Here Is Your Big Wake-Up Call
Near the end of August 2011, I spoke at a meeting of the Housing Commissioners at the main office of the Los Angeles Housing Department. I gave a speech about the corrupt nature of REAP and the unfair polices of the LAHD towards landlords in Los Angeles.
After I was finished speaking, the president of the board suggested to me, in a polite way, that I should go and speak before the Housing Committee (a group of six City Council members who oversee the LAHD) and also the full City Council. So, two weeks later, I showed up at City Hall, at 8:30 AM, on a Wednesday morning to address the members of the Los Angeles City Council who sit on the board of the Housing Committee.
I arrived a few minutes early and while I was waiting for the meeting to begin, a well-dressed woman came up to me and asked to speak with me privately. We left the room, walked up the hallway and what she told me really opened by eyes. She told me that the upper management of the LAHD along with some elected officials decided to turn the LAHD into LA’s biggest landlord. Last year in 2010, the LAHD acquired 1,000 rental units that they are now using for low-income tenants. Since she and I only spoke for about two minutes, I was not able to ask her twenty questions.
This information is too important to ignore. So, we need to do some research this and find the answers to the following questions:
1. Are any of the rental units that the LAHD acquired last year formerly buildings that that had been in REAP?
2. Is it possible that the LAHD is putting buildings in REAP and then after the landlord loses hi/her building in foreclosure because they have no income to pay the mortgage, after the bank forecloses on the property, has the City bought any of these properties from the banks for pennies on the dollar?
3. Is the CRA involved in any of this?
From what I was told, the LAHD wants to increase its annual acquisition of rental units. Are we suppose to wait until the City starts to acquire 2,000, 3,000 or 5,000 units a year from landlords they have driven out of business? We must start doing some research and find out where these new acquisitions are located and who owned these properties previously.

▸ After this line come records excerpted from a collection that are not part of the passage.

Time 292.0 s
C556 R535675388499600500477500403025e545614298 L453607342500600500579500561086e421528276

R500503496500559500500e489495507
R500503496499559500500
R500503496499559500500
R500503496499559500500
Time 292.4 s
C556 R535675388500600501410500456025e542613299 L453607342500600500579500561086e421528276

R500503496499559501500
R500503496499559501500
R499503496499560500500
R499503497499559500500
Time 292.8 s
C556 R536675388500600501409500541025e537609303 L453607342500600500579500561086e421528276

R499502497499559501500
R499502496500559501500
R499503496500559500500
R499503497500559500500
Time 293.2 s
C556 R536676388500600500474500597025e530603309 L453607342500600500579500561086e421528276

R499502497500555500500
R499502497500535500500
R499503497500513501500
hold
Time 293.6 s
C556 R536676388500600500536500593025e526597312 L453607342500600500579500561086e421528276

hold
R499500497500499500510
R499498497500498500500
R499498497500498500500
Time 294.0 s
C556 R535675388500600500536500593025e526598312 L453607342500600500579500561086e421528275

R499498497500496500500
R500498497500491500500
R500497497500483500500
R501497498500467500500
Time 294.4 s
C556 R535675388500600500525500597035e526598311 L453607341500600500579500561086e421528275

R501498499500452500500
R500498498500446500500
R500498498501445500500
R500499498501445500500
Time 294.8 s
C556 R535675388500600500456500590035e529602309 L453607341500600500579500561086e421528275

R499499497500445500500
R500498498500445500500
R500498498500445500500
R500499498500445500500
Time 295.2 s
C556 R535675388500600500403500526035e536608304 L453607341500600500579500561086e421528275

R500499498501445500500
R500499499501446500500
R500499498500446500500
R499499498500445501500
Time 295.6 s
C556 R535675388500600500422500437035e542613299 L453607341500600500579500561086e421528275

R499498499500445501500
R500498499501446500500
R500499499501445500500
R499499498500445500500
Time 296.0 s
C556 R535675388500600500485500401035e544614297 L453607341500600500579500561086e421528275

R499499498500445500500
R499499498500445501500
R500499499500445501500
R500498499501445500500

Based on national news reports that I’ve read, the City of Los Angeles has a reputation as the worst run big city in the USA. The city is also the worst landlord in the city. Just take a look at the projects the City owns; shootings, murders and violent crime are commonplace. If any private landlord operated his/her buildings the way the City of Los Angeles operates its rental properties, that landlord would have been sent to prison years ago.
So now we have another question… Most likely every low-income rental unit that the City owns loses money. When you consider the low rent the tenants pay and what it costs to operate public housing, the City is in a losing cash flow. So who pays the difference? Answer: the taxpayers.
There is so much crime associated with public housing that the City must maintain a private police force just to regulate what goes on. Then you have City officials who oversee the operation. They have salaries and one day will be collect hefty pensions.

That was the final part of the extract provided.